For issues or questions:
1. Check `parsed/ALL_CROPS/run_*.log` for error details
2. Review GPU diagnostics: `nvidia-smi`
3. Validate input paths exist and are readable
4. Verify CUDA/PyTorch installation: `python -c "import torch; print(torch.cuda.is_available())"`

Overview

This skill is a GPU-accelerated pipeline for detecting, tracking, and classifying humans in dashcam MP4 footage. It extracts per-person crops, optional CLIP-based head-covering scores, and writes a unified output directory with a comprehensive INDEX.csv for investigative workflows. The pipeline is optimized for NVDEC decoding, batched YOLOv8 detection, ByteTrack tracking, ROI extraction, and async WebP encoding.

How this skill works

The pipeline decodes videos (NVDEC if available), batches frames to YOLOv8 for person detection, then runs ByteTrack for multi-object tracking. Crops are GPU-extracted and optionally classified by CLIP for head-covering confidence.
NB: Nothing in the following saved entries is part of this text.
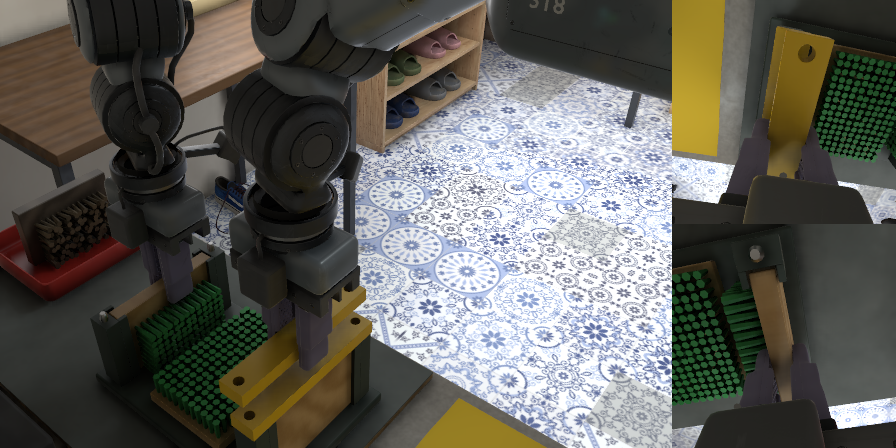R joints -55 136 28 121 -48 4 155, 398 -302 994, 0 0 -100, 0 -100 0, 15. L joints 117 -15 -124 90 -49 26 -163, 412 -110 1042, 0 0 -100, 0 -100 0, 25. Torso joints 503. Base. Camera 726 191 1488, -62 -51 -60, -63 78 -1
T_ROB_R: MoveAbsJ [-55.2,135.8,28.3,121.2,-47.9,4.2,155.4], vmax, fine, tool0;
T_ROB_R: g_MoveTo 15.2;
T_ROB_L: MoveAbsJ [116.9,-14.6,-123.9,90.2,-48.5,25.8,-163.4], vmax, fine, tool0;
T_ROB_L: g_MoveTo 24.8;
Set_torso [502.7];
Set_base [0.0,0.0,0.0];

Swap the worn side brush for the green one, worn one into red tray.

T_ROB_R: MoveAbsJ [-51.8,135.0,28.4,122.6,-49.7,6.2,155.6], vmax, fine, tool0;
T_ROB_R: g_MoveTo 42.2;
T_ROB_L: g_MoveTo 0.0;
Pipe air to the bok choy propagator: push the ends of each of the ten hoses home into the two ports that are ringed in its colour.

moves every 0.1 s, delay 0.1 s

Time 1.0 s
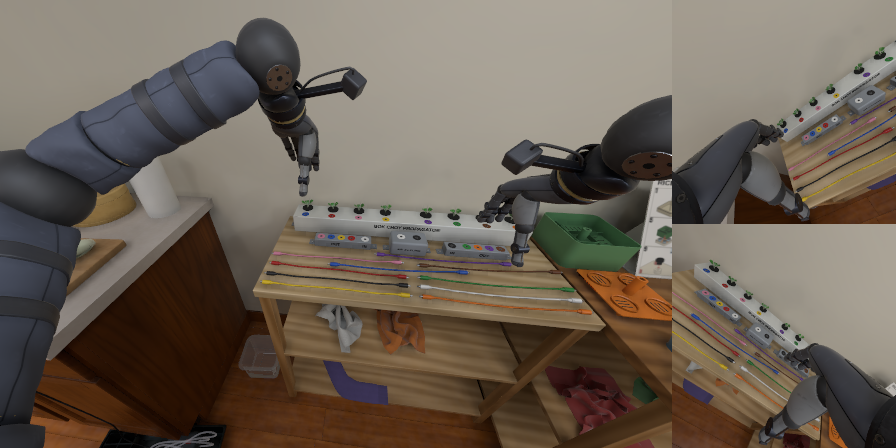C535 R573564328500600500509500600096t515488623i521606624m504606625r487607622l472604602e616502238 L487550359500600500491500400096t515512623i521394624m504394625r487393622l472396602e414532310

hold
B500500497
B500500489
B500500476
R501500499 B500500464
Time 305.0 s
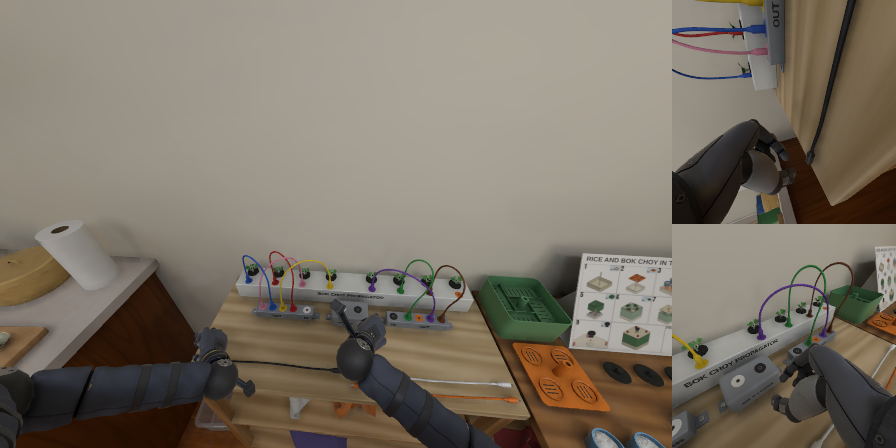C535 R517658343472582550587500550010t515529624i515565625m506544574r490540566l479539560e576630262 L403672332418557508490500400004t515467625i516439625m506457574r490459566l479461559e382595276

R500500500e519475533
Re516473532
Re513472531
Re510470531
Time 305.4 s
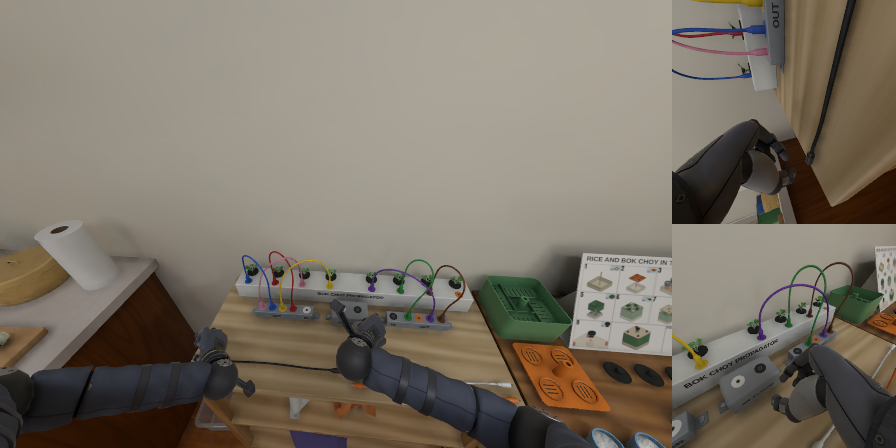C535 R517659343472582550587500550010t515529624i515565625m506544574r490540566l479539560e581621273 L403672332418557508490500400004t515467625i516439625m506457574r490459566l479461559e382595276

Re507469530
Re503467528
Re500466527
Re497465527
A deduplication filter (SSIM + rate caps) prunes redundant crops and an async I/O pool encodes WebP files and writes shard indices that are merged into INDEX.csv.

When to use it

  • Extract and archive human appearances from dashcam or bodycam MP4 recordings.
  • Perform investigative analysis where per-person crops and timestamps are required.
  • Detect and filter people wearing head coverings using optional CLIP classification.
  • Process large video batches with GPU acceleration to maximize throughput.
  • Resume interrupted runs or produce auditable outputs with SHA1-backed INDEX entries.

Best practices

  • Ensure CUDA and NVDEC drivers are installed to get the best throughput.
  • Start with defaults (yolo_batch=64, clip_batch=384) then tune if OOM occurs.
  • Enable save_full_frame only when annotated frame context is necessary.
  • Use deduplication to limit storage growth (ssim=0.92, rate cap=12/min/track).
  • Run pre-checks: model files present, output dir writable, torch.cuda available.

Example use cases

  • Bulk-extract humans from a week of parking-lot dashcam footage for case review.
  • Scan specified dates and save one annotated full-frame per timestamp for timeline assembly.
  • Filter detections to only those with head coverings above an 80% CLIP threshold.
  • Low-memory processing: disable CLIP, reduce yolo_batch, and turn off full-frame saves.
  • Parallelize date-level jobs across workers to shorten wall-clock processing time.

FAQ

What if I hit CUDA out of memory?

Reduce clip_batch first (e.g., 384→256), then yolo_batch (64→48→32), and disable full-frame saves.

Does it require NVDEC?

NVDEC is optional but strongly recommended for 5–10x faster decoding; CPU fallback uses OpenCV.